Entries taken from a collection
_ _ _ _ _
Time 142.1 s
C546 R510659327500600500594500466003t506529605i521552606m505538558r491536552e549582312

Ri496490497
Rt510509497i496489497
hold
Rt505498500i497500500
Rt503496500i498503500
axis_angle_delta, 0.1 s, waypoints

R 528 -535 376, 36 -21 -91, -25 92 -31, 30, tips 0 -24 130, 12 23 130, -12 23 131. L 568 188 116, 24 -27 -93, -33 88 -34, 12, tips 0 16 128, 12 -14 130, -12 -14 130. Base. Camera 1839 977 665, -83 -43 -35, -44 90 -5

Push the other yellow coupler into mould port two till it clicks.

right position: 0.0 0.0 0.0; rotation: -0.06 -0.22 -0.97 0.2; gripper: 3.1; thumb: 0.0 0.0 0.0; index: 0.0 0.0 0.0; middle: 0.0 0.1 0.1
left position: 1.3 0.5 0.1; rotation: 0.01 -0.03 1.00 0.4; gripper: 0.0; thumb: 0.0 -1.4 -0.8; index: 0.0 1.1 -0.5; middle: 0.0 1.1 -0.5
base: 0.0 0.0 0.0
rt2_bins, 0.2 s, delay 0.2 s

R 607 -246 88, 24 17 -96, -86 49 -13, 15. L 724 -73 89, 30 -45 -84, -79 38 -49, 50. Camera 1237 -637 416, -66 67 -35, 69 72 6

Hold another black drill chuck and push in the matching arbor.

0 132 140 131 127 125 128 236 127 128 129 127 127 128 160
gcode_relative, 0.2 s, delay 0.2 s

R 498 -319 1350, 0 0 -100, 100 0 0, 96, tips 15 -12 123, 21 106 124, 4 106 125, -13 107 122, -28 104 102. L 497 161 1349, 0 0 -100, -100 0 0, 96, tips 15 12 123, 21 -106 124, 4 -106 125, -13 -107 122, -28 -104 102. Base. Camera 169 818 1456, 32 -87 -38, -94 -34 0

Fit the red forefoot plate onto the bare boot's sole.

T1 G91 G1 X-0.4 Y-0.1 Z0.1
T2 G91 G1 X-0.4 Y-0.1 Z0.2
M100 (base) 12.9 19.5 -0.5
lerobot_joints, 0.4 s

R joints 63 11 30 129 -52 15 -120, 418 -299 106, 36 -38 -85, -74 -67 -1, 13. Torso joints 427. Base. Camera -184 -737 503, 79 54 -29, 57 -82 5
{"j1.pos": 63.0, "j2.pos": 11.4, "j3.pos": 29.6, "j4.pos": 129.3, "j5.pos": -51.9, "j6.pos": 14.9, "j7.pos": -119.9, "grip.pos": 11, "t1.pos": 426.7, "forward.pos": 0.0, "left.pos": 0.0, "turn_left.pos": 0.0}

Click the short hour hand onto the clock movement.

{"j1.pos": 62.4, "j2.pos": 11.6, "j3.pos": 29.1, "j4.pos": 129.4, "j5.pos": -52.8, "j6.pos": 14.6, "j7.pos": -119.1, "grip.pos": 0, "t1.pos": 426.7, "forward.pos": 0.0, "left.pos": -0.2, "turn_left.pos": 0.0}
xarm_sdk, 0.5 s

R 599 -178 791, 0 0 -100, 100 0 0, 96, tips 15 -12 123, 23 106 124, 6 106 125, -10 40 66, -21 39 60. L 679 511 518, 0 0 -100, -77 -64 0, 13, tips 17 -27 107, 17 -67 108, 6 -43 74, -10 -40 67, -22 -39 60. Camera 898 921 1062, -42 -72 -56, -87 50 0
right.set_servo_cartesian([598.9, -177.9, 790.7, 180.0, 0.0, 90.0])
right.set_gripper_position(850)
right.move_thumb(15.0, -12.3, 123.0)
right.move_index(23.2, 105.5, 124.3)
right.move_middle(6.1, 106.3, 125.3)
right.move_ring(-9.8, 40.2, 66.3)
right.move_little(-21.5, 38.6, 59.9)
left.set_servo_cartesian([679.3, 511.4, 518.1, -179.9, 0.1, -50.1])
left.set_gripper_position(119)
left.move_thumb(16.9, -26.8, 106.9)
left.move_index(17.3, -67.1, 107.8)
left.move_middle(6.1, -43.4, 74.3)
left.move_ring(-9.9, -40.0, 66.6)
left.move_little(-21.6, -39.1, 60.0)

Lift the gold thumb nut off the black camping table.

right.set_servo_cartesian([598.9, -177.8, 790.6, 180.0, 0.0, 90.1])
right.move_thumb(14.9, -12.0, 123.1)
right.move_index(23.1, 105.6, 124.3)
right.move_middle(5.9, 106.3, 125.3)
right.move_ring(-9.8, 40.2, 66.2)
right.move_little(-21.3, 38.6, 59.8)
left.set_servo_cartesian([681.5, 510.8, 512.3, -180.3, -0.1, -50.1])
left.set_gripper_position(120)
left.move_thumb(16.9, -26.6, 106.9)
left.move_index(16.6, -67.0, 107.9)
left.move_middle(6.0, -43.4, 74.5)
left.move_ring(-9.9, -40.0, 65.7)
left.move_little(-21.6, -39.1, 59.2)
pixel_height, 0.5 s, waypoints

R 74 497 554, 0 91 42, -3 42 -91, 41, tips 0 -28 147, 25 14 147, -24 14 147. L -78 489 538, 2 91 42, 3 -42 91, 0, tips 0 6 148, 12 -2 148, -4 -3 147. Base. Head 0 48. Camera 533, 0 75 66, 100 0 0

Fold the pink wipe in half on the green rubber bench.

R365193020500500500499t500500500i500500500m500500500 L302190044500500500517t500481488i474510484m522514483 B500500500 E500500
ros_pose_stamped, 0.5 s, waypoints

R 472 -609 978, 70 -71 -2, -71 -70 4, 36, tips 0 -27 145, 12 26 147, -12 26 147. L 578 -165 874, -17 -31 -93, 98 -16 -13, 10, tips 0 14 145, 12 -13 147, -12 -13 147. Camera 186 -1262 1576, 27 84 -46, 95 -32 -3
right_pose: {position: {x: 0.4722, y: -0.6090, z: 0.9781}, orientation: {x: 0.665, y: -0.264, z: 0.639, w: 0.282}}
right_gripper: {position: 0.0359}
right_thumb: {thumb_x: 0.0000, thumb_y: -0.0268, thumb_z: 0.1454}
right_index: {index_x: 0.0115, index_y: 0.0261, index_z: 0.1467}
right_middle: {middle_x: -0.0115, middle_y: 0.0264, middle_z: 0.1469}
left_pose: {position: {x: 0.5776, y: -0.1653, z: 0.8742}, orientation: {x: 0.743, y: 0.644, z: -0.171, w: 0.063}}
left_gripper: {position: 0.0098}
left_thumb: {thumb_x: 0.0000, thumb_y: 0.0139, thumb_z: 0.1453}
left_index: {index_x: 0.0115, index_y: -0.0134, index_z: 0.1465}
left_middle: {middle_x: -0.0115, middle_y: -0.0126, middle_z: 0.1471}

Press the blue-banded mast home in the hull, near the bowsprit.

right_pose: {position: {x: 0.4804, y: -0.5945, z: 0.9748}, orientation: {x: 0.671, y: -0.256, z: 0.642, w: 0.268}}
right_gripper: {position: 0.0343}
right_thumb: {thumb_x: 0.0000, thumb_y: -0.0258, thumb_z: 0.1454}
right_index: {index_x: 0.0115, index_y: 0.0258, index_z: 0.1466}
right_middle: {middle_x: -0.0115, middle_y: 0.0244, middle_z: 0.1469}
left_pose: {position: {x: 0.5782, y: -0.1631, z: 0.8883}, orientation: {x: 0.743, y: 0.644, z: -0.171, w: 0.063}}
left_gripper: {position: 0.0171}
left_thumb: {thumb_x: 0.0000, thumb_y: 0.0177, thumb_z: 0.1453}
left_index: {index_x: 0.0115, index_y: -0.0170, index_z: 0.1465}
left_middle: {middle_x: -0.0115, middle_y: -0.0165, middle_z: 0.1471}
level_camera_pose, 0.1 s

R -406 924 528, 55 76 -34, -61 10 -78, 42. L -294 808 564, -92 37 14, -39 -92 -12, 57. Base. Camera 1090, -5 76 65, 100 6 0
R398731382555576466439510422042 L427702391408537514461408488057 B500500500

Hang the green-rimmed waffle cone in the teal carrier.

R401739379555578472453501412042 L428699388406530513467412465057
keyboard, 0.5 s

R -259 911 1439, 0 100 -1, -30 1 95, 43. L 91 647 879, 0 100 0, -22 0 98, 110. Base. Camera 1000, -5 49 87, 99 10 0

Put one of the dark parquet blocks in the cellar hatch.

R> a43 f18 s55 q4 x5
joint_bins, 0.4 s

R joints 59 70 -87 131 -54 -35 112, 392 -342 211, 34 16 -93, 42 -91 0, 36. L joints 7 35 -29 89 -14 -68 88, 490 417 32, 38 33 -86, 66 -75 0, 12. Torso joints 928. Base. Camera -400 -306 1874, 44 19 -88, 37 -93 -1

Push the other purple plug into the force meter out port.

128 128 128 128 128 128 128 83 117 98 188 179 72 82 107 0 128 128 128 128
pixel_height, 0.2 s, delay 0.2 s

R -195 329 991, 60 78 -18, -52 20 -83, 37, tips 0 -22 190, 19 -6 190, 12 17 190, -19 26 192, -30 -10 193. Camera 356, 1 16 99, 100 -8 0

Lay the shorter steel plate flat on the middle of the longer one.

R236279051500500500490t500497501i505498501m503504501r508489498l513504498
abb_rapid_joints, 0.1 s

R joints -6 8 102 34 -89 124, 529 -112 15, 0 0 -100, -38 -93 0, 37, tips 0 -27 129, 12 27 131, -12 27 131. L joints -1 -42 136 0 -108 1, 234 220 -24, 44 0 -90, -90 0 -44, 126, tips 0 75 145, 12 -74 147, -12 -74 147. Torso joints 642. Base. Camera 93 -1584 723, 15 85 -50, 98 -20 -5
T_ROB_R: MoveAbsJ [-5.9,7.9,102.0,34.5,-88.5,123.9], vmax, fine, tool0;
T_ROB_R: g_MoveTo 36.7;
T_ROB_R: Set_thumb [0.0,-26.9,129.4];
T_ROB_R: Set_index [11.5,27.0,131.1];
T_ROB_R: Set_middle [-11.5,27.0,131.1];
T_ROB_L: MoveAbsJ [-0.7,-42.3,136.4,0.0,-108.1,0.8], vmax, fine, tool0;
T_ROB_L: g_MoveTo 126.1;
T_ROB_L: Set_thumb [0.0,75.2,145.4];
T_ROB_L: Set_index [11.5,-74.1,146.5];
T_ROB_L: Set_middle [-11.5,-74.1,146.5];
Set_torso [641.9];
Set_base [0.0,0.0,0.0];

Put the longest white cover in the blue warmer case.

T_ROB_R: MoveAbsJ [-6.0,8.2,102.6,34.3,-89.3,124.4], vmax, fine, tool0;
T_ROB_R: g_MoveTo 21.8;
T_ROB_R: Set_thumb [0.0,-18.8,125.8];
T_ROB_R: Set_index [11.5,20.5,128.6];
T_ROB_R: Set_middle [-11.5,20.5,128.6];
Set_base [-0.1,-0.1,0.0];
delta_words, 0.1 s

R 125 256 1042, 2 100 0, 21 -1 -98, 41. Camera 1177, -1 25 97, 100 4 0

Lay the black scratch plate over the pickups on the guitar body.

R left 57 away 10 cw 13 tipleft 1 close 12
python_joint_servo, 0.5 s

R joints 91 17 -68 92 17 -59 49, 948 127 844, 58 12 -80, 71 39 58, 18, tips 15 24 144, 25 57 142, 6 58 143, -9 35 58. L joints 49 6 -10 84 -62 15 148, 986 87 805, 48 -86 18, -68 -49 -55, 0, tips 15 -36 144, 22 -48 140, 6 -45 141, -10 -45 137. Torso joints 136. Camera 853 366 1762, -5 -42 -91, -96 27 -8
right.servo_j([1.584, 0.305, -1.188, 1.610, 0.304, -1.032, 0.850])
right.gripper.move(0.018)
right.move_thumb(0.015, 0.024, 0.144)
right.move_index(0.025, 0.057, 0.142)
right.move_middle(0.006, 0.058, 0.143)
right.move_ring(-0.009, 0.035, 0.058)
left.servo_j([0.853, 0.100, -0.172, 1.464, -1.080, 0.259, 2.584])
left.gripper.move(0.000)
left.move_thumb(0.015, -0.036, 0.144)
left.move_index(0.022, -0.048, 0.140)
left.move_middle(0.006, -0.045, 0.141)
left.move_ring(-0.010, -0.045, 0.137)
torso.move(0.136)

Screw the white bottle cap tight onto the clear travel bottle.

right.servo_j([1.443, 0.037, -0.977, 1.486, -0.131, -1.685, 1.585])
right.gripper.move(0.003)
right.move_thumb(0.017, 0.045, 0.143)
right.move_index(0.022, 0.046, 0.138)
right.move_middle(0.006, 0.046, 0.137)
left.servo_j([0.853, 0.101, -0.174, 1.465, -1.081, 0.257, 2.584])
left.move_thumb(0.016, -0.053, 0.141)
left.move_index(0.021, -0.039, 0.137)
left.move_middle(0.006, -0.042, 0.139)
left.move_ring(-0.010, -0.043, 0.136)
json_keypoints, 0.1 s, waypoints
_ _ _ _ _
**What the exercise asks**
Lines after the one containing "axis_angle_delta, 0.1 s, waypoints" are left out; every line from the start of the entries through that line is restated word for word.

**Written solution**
Time 142.1 s
C546 R510659327500600500594500466003t506529605i521552606m505538558r491536552e549582312

Ri496490497
Rt510509497i496489497
hold
Rt505498500i497500500
Rt503496500i498503500
axis_angle_delta, 0.1 s, waypoints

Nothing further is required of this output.